Are Your Side Jobs Just Wasting Your Time?

Dear Smartly,
Here’s what’s tricky for me: time management. I am spending so much time on income-generating side projects that I am barely making any art. If I invested more time in my art, I might be able to sell it for more than the craft items I make, but there is only one of me and I need sleep. Any tips for avoiding the art void?‬ —MLM

Dear MLM,
I think it’s a matter of looking at your side income projects and asking yourself if they’re doing the job for you that they were meant to do.

When looking at my streams of income, I lump them into two distinct groups, Category One: Fine art/personal fulfillment/makes life worthwhile, and Category Two: Utilitarian/makes money. My goal is to get Category One to the point where it is doing the job of Category Two — and it’s getting there — but these things take time as you know. It’s fine for something in Category One to not make tons of money, if it’s balanced out with more lucrative streams of income in Category Two.

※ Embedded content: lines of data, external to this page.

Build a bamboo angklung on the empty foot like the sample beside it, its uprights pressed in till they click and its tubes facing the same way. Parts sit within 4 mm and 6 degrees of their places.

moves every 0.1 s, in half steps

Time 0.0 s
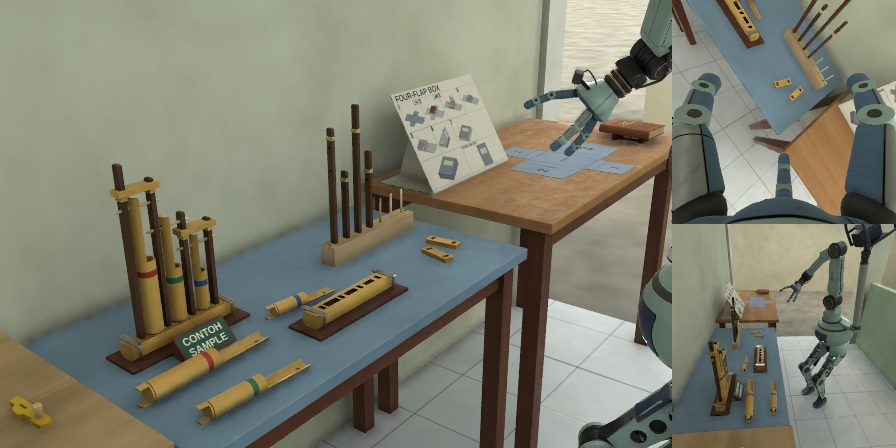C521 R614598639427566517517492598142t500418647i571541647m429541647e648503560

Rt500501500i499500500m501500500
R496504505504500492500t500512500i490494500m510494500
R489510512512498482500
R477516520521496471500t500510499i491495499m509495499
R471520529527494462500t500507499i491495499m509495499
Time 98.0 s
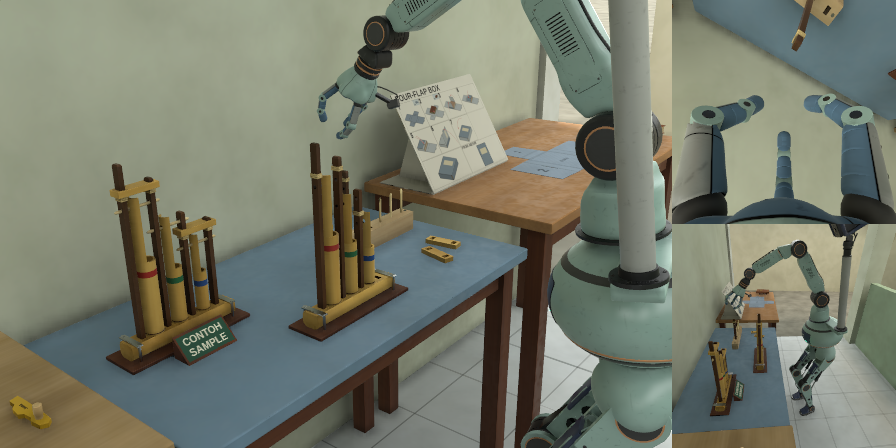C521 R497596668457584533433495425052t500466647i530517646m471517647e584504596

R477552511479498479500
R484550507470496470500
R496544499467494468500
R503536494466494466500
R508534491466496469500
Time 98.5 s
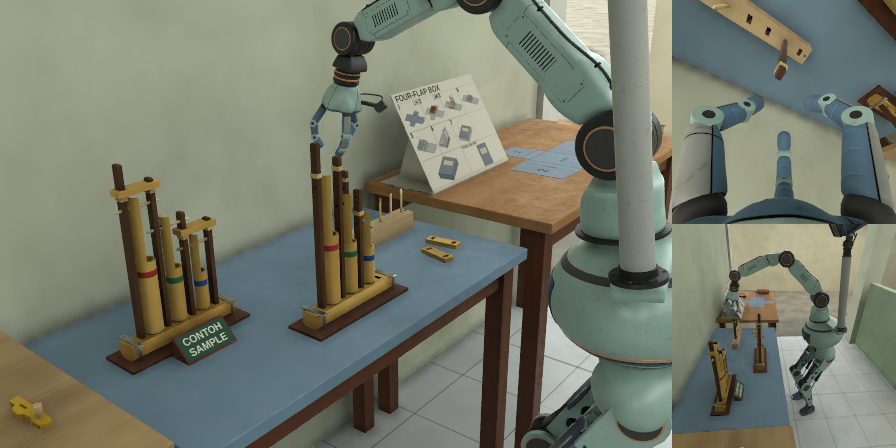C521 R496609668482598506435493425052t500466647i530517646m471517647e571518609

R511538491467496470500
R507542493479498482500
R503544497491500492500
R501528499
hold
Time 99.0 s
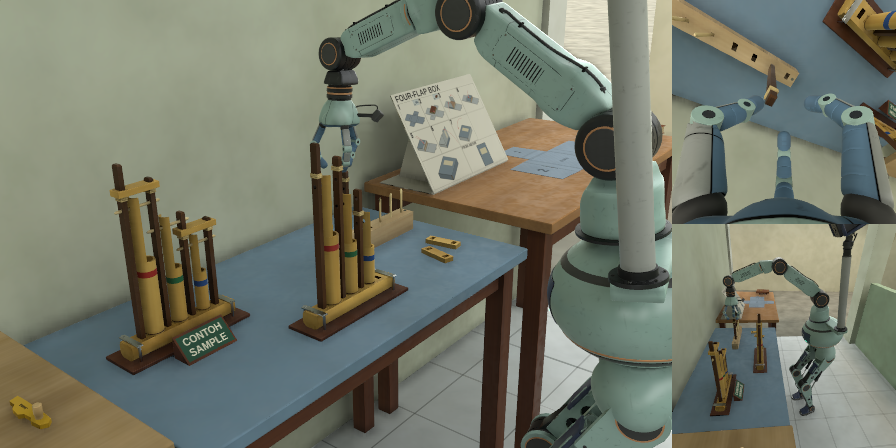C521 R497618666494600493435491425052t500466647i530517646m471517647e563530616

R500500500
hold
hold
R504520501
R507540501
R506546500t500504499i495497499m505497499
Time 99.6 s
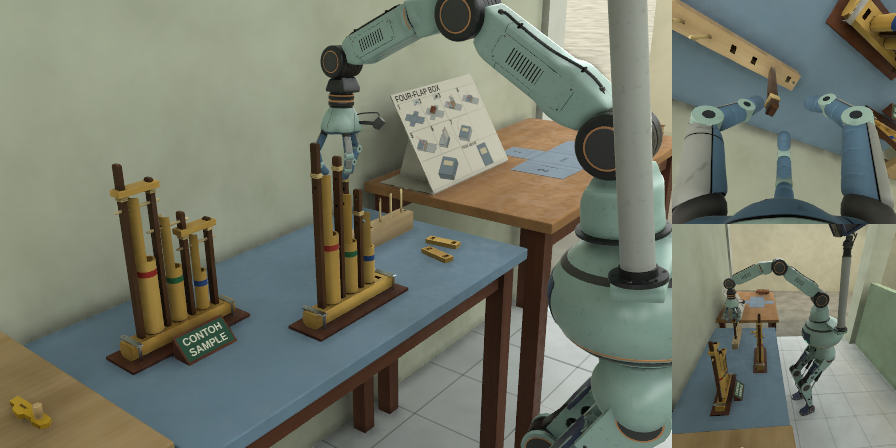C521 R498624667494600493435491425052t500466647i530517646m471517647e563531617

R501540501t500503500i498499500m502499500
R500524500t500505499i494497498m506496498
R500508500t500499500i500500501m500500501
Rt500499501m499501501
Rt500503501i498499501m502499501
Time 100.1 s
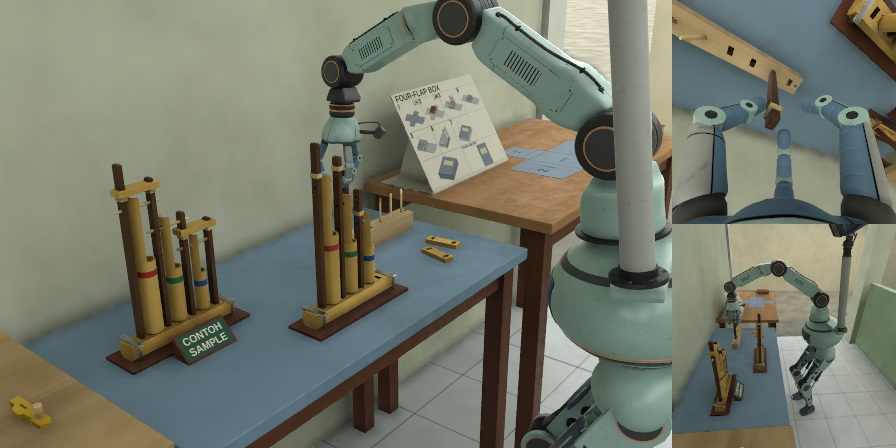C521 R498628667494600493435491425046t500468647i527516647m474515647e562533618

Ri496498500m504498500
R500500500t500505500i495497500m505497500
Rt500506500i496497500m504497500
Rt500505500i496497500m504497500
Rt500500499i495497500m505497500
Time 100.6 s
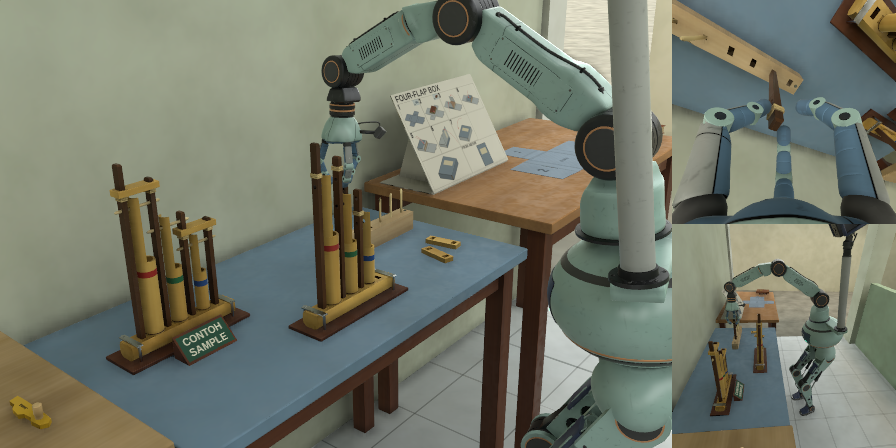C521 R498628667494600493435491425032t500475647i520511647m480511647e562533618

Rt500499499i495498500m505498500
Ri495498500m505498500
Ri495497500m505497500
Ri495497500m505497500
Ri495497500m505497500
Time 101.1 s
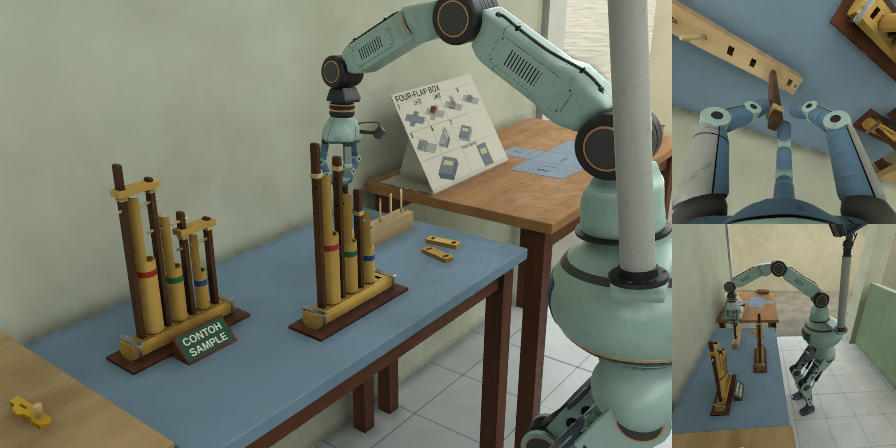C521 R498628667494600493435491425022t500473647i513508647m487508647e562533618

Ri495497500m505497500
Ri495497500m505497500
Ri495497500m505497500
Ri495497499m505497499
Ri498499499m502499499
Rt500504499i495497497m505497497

Because I have such lofty goals for Category One, I need to make sure that all of the work from Category Two is doing its job: funding my life, meeting my financial goals and supporting Category One. If it’s not doing that job it either needs to move to Category One (I would spend my free time on it and feel personally enriched) or it’s wasting my time.

Let me give you an example from my own life. Most of my Category Two work falls under the umbrella of graphic design. I’ve been a designer for years, and do freelance jobs for a variety of people and companies. Every once in a while I’ll get an email asking if I would help set-up a few things for a new company, “We don’t have much money, but we’ll need business cards, letterhead, a logo…” I hate designing logos. It’s a task that takes forever, and there’s a lot of little fussy futzing that needs to happen to make it absolutely perfect: ‘Move that line over a hair’, ‘make that circle a touch larger’, ‘what if this word was a shade darker…’ and so on.

Often my well-intentioned client doesn’t know what they want until they’ve seen it, so there’s a lot of ‘trying this,’ and ‘trying that’. Everyone involved has their own unique opinion, and because it’s such a small deliverable, it might not be respected for the huge job it is. Ultimately, logos always take tons of time, and the budgets often don’t reflect the necessary effort. Inevitably, I would finish feeling like I didn’t get anywhere financially or creatively; I’m just 2 weeks older and 2 weeks closer to death (yes, that really sums up how I feel about designing logos!).

So I’ve made a blanket policy in my life to NEVER design another logo for anyone ever again, because that work doesn’t do what it needs to do to be in Category Two, and it definitely doesn’t fall into Category One. In the past I would have taken those jobs, and other low paying, low personal satisfaction graphic design gigs because I felt like I needed the income from whatever paying opportunity was offered to me. But now, I see that I only have time to take paying work that funds my passion. If it can’t do that, it’s just paying me to stay in place, gobbling up the time I could have used to advanced my Category One ambitions, or gotten better jobs that fit into Category Two.

What I would do in your position is to look at your income-generating creative projects and put them into the above two categories. For those in Category Two ask, “are these generating enough income to fund my life and Category One?” If not, look at ways that you can raise your prices to the point that they become worth your time. That may mean refining them, tackling them in a more efficient, cost-effective way, or offering them to a different audience. If that’s impossible, then you’ll need to take a hard look at your Category Two work and decide if your time could be used in a more profitable manner, or better spent furthering your Category One goals.